By Amanda Durish Cook
SPP’s Market Monitor is cautioning that MISO and SPP must rethink some of their fees and practices before rolling out coordinated transaction scheduling (CTS) across their shared seam.
Internal Market Monitor Keith Collins says that introduction of CTS to maximize use of unscheduled transmission capacity could be ineffective unless the two RTOs remove the transmission fees and market charges they impose on each other.
“The benefits are difficult to quantify,” Collins said during an April 13 teleconference of the Seams Liaison Committee (SLC) of the Organization of MISO States (OMS) and the SPP Regional State Committee (RSC).
Collins said he’s collaborating with MISO Independent Market Monitor David Patton on a study to quantify possible benefits, which will likely be finished in early May. The study is part of the Monitors’ joint investigation of seams issues performed at the behest of regulators in both footprints.
“If we leave things as is, I think it’s important to understand that there may be no benefits … There need to be some additional changes in order to unlock benefits,” Collins said.
Collins additionally advised that MISO and SPP must improve the accuracy of their price forecasting to ensure that CTS delivers on its promises. The current approach to calculating forecasted prices “removes all benefits of a CTS product” because both RTOs find it difficult to anticipate price spikes or negative prices, he said.
“Assuming the current market products and market constructs, there is potentially no benefit to implementing CTS. Assuming no transaction costs and perfect knowledge of prices, CTS can likely improve total market welfare,” he said.
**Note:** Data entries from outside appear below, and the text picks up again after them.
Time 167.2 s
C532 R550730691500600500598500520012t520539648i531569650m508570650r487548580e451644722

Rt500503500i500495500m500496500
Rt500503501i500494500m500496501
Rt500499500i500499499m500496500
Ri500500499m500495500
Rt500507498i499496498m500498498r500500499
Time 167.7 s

Collins singled out SPP for its oft-unstable prices.
“When prices can go up and down several hundred dollars in the space of five to ten minutes, it can erode some of the potential benefits of CTS if you were caught sending power at the wrong time,” he said.
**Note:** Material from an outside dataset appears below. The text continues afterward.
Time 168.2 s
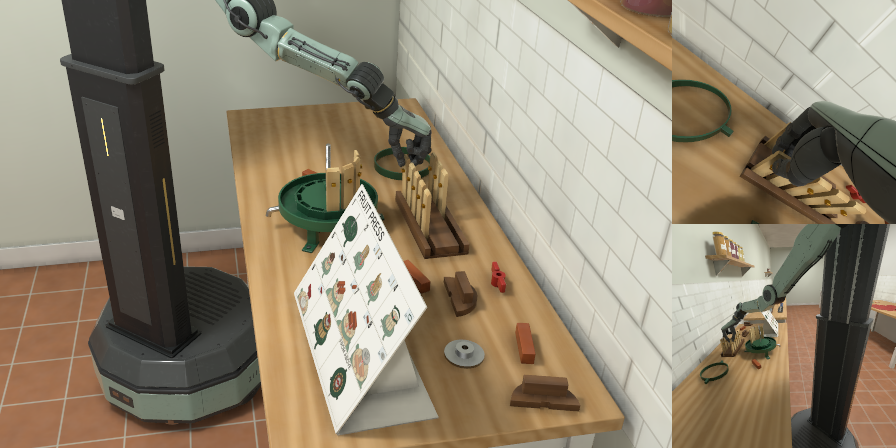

SPP will soon file with FERC for approval of a ramping product designed to address its price volatility, which Collins said should help facilitate use of CTS.
MISO and PJM launched CTS across their shared border in late 2017 to allow market participants to schedule economic transmission transactions based on forecasted energy prices. PJM reported in November that CTS transactions accounted for about 19 MW per interval from June to September 2019.
M2M Efforts Proceed
Meanwhile, MISO’s IMM is wrapping up a study of the effectiveness of a MISO-SPP effort to coordinate the management of congestion on market-to-market (M2M) flowgates when one RTO is able to provide relief for a constraint.
Patton said he estimates that M2M congestion “would fall by $35 million annually if the M2M processes were administered perfectly.” The two RTOs combined rack up a little more than $184 million per year in M2M congestion due to delays or failures in testing for M2M flowgates and delays in activating them for monitoring.
To maximize flowgate management, Patton said, the RTOs should seek out, test and activate as M2M constraints the shared transmission most prone to binding. He said MISO and SPP could “accelerate” their testing and activation efforts.
The IMM will release final study results and more pointed recommendations in May.
Unsurprisingly, SPP’s Riverton-Neosho-Blackberry flowgate on the Kansas-Missouri border again weighs in as the most expensive based on preliminary numbers, costing MISO nearly $13 million in M2M settlement payments to SPP over the past two years. The flowgate has routinely been cited as the most expensive between the RTOs. (See SPP Briefs: M2M Payments from MISO to SPP Eclipse $32M.)
MISO and SPP said they are working together to estimate the congestion costs for each RTO for the top 10 most expensive flowgates in each direction. RTO staff said they would present the congestion cost estimates of the 20 flowgates at the SLC meeting in May.